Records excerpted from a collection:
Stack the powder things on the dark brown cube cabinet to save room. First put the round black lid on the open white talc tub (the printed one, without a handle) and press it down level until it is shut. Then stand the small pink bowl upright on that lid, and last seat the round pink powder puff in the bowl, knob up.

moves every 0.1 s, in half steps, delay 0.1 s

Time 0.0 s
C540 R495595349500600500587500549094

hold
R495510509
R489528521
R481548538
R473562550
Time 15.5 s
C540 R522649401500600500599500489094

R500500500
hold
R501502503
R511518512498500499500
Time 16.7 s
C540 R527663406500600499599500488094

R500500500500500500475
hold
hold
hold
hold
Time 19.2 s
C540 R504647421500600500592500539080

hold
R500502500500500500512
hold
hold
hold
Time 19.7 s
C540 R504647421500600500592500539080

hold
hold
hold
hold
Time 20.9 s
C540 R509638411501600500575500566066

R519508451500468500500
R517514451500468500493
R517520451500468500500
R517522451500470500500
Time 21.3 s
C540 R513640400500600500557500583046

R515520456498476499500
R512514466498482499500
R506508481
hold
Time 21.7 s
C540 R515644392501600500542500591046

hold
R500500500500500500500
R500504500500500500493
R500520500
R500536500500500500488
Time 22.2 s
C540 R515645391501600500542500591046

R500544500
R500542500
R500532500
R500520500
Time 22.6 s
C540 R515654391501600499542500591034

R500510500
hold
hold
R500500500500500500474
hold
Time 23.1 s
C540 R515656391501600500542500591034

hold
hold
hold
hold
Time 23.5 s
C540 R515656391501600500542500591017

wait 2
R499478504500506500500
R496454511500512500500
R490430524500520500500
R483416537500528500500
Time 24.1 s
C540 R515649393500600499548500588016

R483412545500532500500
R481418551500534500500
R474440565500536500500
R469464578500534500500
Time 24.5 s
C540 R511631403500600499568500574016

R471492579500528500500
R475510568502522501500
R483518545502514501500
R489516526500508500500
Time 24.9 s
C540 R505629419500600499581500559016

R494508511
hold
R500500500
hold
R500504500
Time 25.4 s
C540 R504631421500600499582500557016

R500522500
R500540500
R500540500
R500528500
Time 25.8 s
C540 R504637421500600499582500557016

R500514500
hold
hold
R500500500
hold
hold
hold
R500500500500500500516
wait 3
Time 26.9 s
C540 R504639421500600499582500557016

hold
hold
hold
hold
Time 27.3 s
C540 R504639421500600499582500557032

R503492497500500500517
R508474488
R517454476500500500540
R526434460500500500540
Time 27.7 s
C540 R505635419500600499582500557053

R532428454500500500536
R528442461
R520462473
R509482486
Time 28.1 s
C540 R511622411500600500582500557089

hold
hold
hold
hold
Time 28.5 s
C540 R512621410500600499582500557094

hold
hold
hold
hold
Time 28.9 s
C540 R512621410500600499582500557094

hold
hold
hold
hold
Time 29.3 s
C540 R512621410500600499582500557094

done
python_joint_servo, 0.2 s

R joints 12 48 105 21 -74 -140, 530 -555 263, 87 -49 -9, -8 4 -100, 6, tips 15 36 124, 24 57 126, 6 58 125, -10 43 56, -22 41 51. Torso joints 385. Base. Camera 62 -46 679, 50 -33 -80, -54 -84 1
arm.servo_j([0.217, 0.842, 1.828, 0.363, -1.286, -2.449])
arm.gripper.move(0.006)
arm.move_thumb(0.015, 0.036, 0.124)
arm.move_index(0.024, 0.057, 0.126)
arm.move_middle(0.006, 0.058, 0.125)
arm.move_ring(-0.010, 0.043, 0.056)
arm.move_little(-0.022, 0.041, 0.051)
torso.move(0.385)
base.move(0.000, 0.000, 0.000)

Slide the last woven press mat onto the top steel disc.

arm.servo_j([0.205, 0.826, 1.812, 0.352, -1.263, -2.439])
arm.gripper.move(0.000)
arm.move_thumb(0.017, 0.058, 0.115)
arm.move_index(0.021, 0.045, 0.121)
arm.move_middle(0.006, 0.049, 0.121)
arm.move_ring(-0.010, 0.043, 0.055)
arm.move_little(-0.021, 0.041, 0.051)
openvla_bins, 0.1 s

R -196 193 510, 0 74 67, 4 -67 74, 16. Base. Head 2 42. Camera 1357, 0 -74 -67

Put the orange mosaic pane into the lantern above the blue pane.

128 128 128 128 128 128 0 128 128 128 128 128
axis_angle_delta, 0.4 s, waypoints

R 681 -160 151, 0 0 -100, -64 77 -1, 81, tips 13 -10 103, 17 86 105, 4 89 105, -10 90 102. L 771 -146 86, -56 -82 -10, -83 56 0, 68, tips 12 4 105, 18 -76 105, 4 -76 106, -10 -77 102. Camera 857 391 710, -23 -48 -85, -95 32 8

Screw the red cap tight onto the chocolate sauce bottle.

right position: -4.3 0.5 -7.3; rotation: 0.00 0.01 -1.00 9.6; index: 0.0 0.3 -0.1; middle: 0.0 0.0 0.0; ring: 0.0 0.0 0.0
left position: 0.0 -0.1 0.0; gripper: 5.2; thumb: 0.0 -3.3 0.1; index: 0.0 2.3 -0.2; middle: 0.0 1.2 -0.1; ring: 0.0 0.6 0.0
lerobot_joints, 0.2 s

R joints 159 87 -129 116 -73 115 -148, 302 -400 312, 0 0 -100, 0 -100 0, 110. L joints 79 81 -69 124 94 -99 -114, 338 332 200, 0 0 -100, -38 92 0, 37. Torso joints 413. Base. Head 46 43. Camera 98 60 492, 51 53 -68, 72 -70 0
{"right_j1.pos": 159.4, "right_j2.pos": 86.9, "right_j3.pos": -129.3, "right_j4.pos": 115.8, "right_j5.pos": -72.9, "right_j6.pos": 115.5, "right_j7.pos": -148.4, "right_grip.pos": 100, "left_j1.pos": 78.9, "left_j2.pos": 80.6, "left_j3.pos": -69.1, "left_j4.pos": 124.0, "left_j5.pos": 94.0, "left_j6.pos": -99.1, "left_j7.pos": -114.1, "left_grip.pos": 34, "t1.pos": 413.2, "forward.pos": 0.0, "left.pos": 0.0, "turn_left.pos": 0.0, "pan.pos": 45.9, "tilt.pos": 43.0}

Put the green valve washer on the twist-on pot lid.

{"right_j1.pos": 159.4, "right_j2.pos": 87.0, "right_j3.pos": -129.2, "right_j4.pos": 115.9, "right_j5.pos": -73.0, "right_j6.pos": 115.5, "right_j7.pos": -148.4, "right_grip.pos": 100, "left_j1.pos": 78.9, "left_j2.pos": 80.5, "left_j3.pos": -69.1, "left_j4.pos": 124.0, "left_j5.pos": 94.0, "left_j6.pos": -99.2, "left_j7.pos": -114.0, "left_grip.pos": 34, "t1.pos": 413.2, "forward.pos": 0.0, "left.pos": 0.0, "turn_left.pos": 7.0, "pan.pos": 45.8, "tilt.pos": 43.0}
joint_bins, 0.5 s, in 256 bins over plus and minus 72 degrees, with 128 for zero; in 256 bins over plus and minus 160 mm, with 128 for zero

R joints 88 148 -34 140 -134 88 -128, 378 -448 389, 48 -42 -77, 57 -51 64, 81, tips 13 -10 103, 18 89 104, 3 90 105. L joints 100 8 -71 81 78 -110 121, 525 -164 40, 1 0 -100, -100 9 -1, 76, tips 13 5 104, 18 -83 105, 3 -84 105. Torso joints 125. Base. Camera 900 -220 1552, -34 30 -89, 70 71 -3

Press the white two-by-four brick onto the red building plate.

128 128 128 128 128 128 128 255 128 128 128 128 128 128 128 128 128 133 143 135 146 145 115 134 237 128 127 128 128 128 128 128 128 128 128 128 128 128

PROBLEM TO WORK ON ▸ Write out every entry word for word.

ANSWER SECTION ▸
Stack the powder things on the dark brown cube cabinet to save room. First put the round black lid on the open white talc tub (the printed one, without a handle) and press it down level until it is shut. Then stand the small pink bowl upright on that lid, and last seat the round pink powder puff in the bowl, knob up.

moves every 0.1 s, in half steps, delay 0.1 s

Time 0.0 s
C540 R495595349500600500587500549094

hold
R495510509
R489528521
R481548538
R473562550
Time 15.5 s
C540 R522649401500600500599500489094

R500500500
hold
R501502503
R511518512498500499500
Time 16.7 s
C540 R527663406500600499599500488094

R500500500500500500475
hold
hold
hold
hold
Time 19.2 s
C540 R504647421500600500592500539080

hold
R500502500500500500512
hold
hold
hold
Time 19.7 s
C540 R504647421500600500592500539080

hold
hold
hold
hold
Time 20.9 s
C540 R509638411501600500575500566066

R519508451500468500500
R517514451500468500493
R517520451500468500500
R517522451500470500500
Time 21.3 s
C540 R513640400500600500557500583046

R515520456498476499500
R512514466498482499500
R506508481
hold
Time 21.7 s
C540 R515644392501600500542500591046

hold
R500500500500500500500
R500504500500500500493
R500520500
R500536500500500500488
Time 22.2 s
C540 R515645391501600500542500591046

R500544500
R500542500
R500532500
R500520500
Time 22.6 s
C540 R515654391501600499542500591034

R500510500
hold
hold
R500500500500500500474
hold
Time 23.1 s
C540 R515656391501600500542500591034

hold
hold
hold
hold
Time 23.5 s
C540 R515656391501600500542500591017

wait 2
R499478504500506500500
R496454511500512500500
R490430524500520500500
R483416537500528500500
Time 24.1 s
C540 R515649393500600499548500588016

R483412545500532500500
R481418551500534500500
R474440565500536500500
R469464578500534500500
Time 24.5 s
C540 R511631403500600499568500574016

R471492579500528500500
R475510568502522501500
R483518545502514501500
R489516526500508500500
Time 24.9 s
C540 R505629419500600499581500559016

R494508511
hold
R500500500
hold
R500504500
Time 25.4 s
C540 R504631421500600499582500557016

R500522500
R500540500
R500540500
R500528500
Time 25.8 s
C540 R504637421500600499582500557016

R500514500
hold
hold
R500500500
hold
hold
hold
R500500500500500500516
wait 3
Time 26.9 s
C540 R504639421500600499582500557016

hold
hold
hold
hold
Time 27.3 s
C540 R504639421500600499582500557032

R503492497500500500517
R508474488
R517454476500500500540
R526434460500500500540
Time 27.7 s
C540 R505635419500600499582500557053

R532428454500500500536
R528442461
R520462473
R509482486
Time 28.1 s
C540 R511622411500600500582500557089

hold
hold
hold
hold
Time 28.5 s
C540 R512621410500600499582500557094

hold
hold
hold
hold
Time 28.9 s
C540 R512621410500600499582500557094

hold
hold
hold
hold
Time 29.3 s
C540 R512621410500600499582500557094

done
python_joint_servo, 0.2 s

R joints 12 48 105 21 -74 -140, 530 -555 263, 87 -49 -9, -8 4 -100, 6, tips 15 36 124, 24 57 126, 6 58 125, -10 43 56, -22 41 51. Torso joints 385. Base. Camera 62 -46 679, 50 -33 -80, -54 -84 1
arm.servo_j([0.217, 0.842, 1.828, 0.363, -1.286, -2.449])
arm.gripper.move(0.006)
arm.move_thumb(0.015, 0.036, 0.124)
arm.move_index(0.024, 0.057, 0.126)
arm.move_middle(0.006, 0.058, 0.125)
arm.move_ring(-0.010, 0.043, 0.056)
arm.move_little(-0.022, 0.041, 0.051)
torso.move(0.385)
base.move(0.000, 0.000, 0.000)

Slide the last woven press mat onto the top steel disc.

arm.servo_j([0.205, 0.826, 1.812, 0.352, -1.263, -2.439])
arm.gripper.move(0.000)
arm.move_thumb(0.017, 0.058, 0.115)
arm.move_index(0.021, 0.045, 0.121)
arm.move_middle(0.006, 0.049, 0.121)
arm.move_ring(-0.010, 0.043, 0.055)
arm.move_little(-0.021, 0.041, 0.051)
openvla_bins, 0.1 s

R -196 193 510, 0 74 67, 4 -67 74, 16. Base. Head 2 42. Camera 1357, 0 -74 -67

Put the orange mosaic pane into the lantern above the blue pane.

128 128 128 128 128 128 0 128 128 128 128 128
axis_angle_delta, 0.4 s, waypoints

R 681 -160 151, 0 0 -100, -64 77 -1, 81, tips 13 -10 103, 17 86 105, 4 89 105, -10 90 102. L 771 -146 86, -56 -82 -10, -83 56 0, 68, tips 12 4 105, 18 -76 105, 4 -76 106, -10 -77 102. Camera 857 391 710, -23 -48 -85, -95 32 8

Screw the red cap tight onto the chocolate sauce bottle.

right position: -4.3 0.5 -7.3; rotation: 0.00 0.01 -1.00 9.6; index: 0.0 0.3 -0.1; middle: 0.0 0.0 0.0; ring: 0.0 0.0 0.0
left position: 0.0 -0.1 0.0; gripper: 5.2; thumb: 0.0 -3.3 0.1; index: 0.0 2.3 -0.2; middle: 0.0 1.2 -0.1; ring: 0.0 0.6 0.0
lerobot_joints, 0.2 s

R joints 159 87 -129 116 -73 115 -148, 302 -400 312, 0 0 -100, 0 -100 0, 110. L joints 79 81 -69 124 94 -99 -114, 338 332 200, 0 0 -100, -38 92 0, 37. Torso joints 413. Base. Head 46 43. Camera 98 60 492, 51 53 -68, 72 -70 0
{"right_j1.pos": 159.4, "right_j2.pos": 86.9, "right_j3.pos": -129.3, "right_j4.pos": 115.8, "right_j5.pos": -72.9, "right_j6.pos": 115.5, "right_j7.pos": -148.4, "right_grip.pos": 100, "left_j1.pos": 78.9, "left_j2.pos": 80.6, "left_j3.pos": -69.1, "left_j4.pos": 124.0, "left_j5.pos": 94.0, "left_j6.pos": -99.1, "left_j7.pos": -114.1, "left_grip.pos": 34, "t1.pos": 413.2, "forward.pos": 0.0, "left.pos": 0.0, "turn_left.pos": 0.0, "pan.pos": 45.9, "tilt.pos": 43.0}

Put the green valve washer on the twist-on pot lid.

{"right_j1.pos": 159.4, "right_j2.pos": 87.0, "right_j3.pos": -129.2, "right_j4.pos": 115.9, "right_j5.pos": -73.0, "right_j6.pos": 115.5, "right_j7.pos": -148.4, "right_grip.pos": 100, "left_j1.pos": 78.9, "left_j2.pos": 80.5, "left_j3.pos": -69.1, "left_j4.pos": 124.0, "left_j5.pos": 94.0, "left_j6.pos": -99.2, "left_j7.pos": -114.0, "left_grip.pos": 34, "t1.pos": 413.2, "forward.pos": 0.0, "left.pos": 0.0, "turn_left.pos": 7.0, "pan.pos": 45.8, "tilt.pos": 43.0}
joint_bins, 0.5 s, in 256 bins over plus and minus 72 degrees, with 128 for zero; in 256 bins over plus and minus 160 mm, with 128 for zero

R joints 88 148 -34 140 -134 88 -128, 378 -448 389, 48 -42 -77, 57 -51 64, 81, tips 13 -10 103, 18 89 104, 3 90 105. L joints 100 8 -71 81 78 -110 121, 525 -164 40, 1 0 -100, -100 9 -1, 76, tips 13 5 104, 18 -83 105, 3 -84 105. Torso joints 125. Base. Camera 900 -220 1552, -34 30 -89, 70 71 -3

Press the white two-by-four brick onto the red building plate.

128 128 128 128 128 128 128 255 128 128 128 128 128 128 128 128 128 133 143 135 146 145 115 134 237 128 127 128 128 128 128 128 128 128 128 128 128 128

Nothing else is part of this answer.